A certain other truth has filled the headlines this week. The New York Times reported that the Pentagon has been deliberately withholding information about the number of chemical weapons that were found in Iraq during our most recent war there. More than 5,000 chemical warheads were discovered and almost immediately, their finds were covered up.

The reason is that these finds didn’t actually support our rationale for war. They did not prove that Iraq had an active WMD program. These weapons were relics; products of the pre-First Gulf War era, a time when the United States was complicit in helping to manufacture and supply these weapons.

This truth is deeply personal for me. My brother served in Operation Iraqi Freedom and in 2004 was killed when his team inspected a suspected chemical weapons factory and the building exploded. That factory had no active program. I still don’t know why it blew up. But the consequence is unchanged. Sherwood is forever gone, and our campaign after his death to end the war was largely predicated on the fact that the threat of chemical weapons did not exist.

This revelation does not change much of that narrative. In fact, it further compounds the negligence, hubris and deception that led us to re-invade Iraq in 2003. The soldiers that made these discoveries of degrading chemical weapons buried in the sand suffered significant injuries as a result. Because the weapons they found didn’t exist in the eyes of their superiors, they were denied treatment and medals.

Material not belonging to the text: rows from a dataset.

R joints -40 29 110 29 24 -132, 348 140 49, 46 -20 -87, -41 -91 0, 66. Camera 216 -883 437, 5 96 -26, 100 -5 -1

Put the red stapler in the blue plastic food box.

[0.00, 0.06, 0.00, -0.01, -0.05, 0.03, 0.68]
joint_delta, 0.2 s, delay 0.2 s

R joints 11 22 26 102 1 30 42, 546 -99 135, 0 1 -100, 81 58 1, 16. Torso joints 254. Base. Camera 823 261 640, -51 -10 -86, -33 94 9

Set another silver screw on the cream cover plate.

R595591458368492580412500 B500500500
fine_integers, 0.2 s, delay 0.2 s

Here we have yet one more tragedy of the Iraq war directly attributable to lies. This is the problem with the truth: it is both patient and stubborn. Efforts to suppress it make it even more potent when it inevitably burrows its way to the surface.

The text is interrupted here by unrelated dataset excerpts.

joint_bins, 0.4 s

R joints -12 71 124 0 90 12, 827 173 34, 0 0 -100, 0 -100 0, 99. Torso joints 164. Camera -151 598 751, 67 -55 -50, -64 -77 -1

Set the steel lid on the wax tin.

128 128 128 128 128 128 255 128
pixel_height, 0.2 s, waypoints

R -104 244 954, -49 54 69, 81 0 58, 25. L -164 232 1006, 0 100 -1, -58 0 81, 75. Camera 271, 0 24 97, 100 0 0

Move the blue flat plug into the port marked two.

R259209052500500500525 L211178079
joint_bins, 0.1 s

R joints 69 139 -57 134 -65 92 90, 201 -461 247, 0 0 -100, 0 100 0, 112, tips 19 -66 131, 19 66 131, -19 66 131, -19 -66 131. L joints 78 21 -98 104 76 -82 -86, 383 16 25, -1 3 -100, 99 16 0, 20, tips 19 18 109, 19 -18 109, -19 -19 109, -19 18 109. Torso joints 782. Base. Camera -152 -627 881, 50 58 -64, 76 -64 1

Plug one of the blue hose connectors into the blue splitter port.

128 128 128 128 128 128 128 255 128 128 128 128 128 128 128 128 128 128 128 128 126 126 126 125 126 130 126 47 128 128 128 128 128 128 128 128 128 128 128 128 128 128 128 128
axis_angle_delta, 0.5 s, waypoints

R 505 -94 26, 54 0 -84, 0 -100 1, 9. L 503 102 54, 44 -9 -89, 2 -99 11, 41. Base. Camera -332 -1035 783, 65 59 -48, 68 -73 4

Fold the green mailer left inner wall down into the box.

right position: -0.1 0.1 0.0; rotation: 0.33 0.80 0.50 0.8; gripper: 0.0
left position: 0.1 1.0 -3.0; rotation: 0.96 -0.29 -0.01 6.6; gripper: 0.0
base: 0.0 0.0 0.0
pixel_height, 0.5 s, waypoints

Eventually, we’ll know it for ourselves. We’ll know a few miles from the finish line. We’ll know when we look our veterans and our widows in the eyes and tell them how much we appreciate their sacrifice. Because in these instances, we cannot do anything but reckon with ourselves and flashback in our minds.

In the buildup to this occasion, were we honest or were we seduced by the lies? These moments are either filled with the substance to carry on with purpose and dignity or they are completely hollow, forcing us to traverse the black hole of our own fraudulence. There is nothing in between.

And still, either way, it’s the truth.